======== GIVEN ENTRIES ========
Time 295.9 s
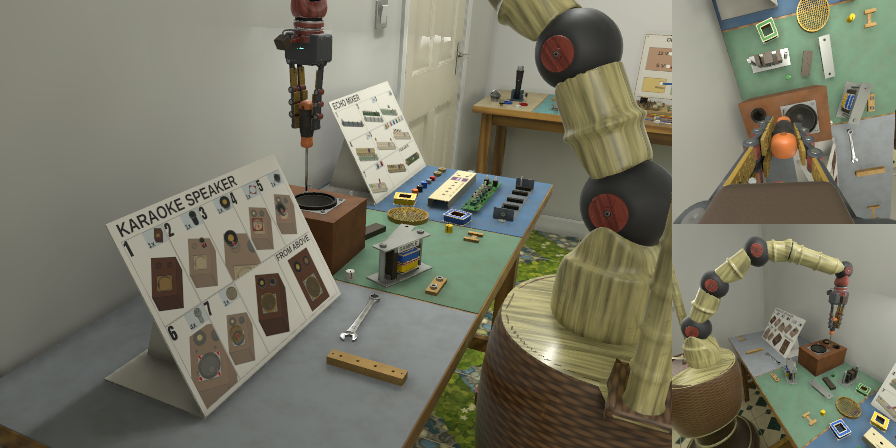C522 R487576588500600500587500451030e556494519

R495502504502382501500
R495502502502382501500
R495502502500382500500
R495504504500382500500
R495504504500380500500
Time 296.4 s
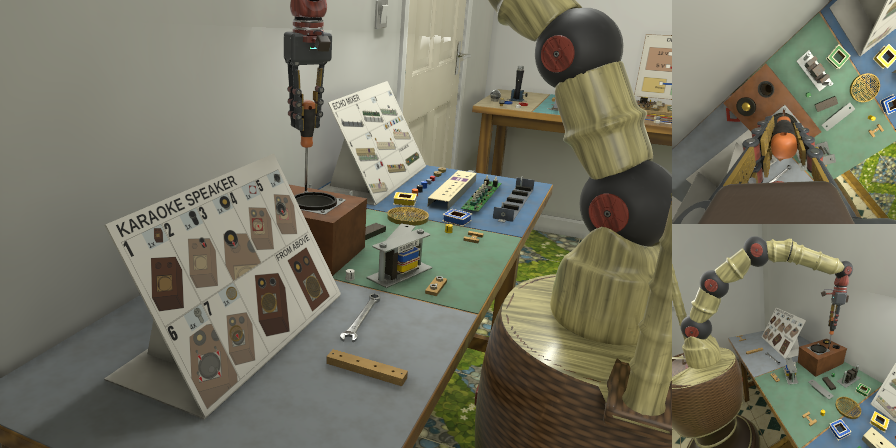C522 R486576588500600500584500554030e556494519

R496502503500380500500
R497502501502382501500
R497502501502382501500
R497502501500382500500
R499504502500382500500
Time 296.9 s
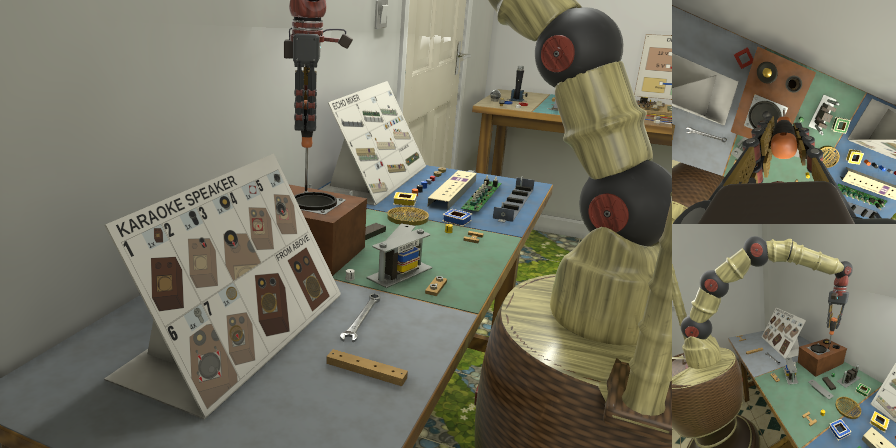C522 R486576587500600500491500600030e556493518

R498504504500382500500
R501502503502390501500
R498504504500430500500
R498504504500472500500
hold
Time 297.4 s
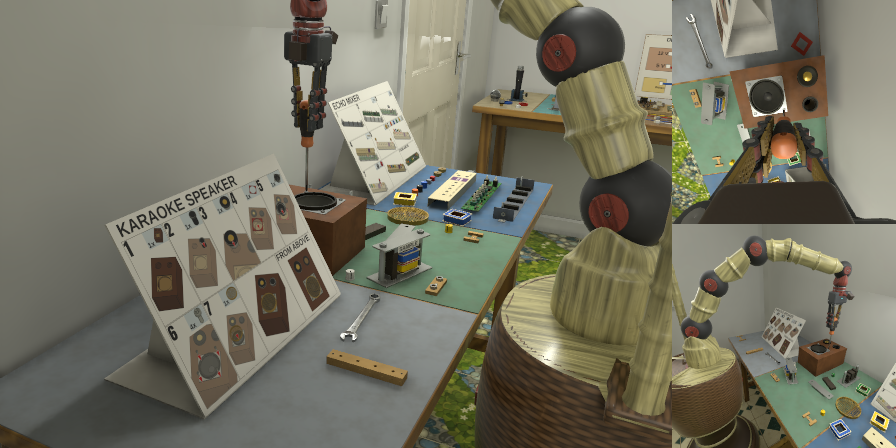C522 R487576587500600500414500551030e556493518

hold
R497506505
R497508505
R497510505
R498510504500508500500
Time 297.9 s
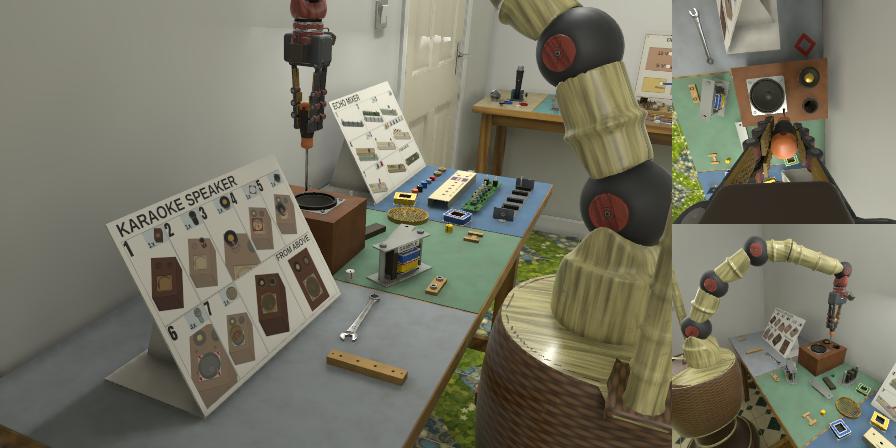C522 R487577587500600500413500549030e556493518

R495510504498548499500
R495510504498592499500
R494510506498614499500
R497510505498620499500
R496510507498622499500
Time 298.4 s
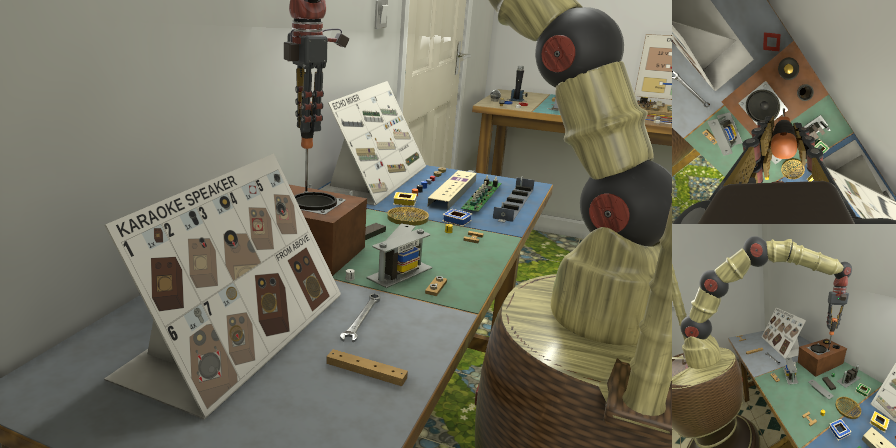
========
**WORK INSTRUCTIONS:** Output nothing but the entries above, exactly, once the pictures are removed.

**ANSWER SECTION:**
Time 295.9 s
C522 R487576588500600500587500451030e556494519

R495502504502382501500
R495502502502382501500
R495502502500382500500
R495504504500382500500
R495504504500380500500
Time 296.4 s
C522 R486576588500600500584500554030e556494519

R496502503500380500500
R497502501502382501500
R497502501502382501500
R497502501500382500500
R499504502500382500500
Time 296.9 s
C522 R486576587500600500491500600030e556493518

R498504504500382500500
R501502503502390501500
R498504504500430500500
R498504504500472500500
hold
Time 297.4 s
C522 R487576587500600500414500551030e556493518

hold
R497506505
R497508505
R497510505
R498510504500508500500
Time 297.9 s
C522 R487577587500600500413500549030e556493518

R495510504498548499500
R495510504498592499500
R494510506498614499500
R497510505498620499500
R496510507498622499500
Time 298.4 s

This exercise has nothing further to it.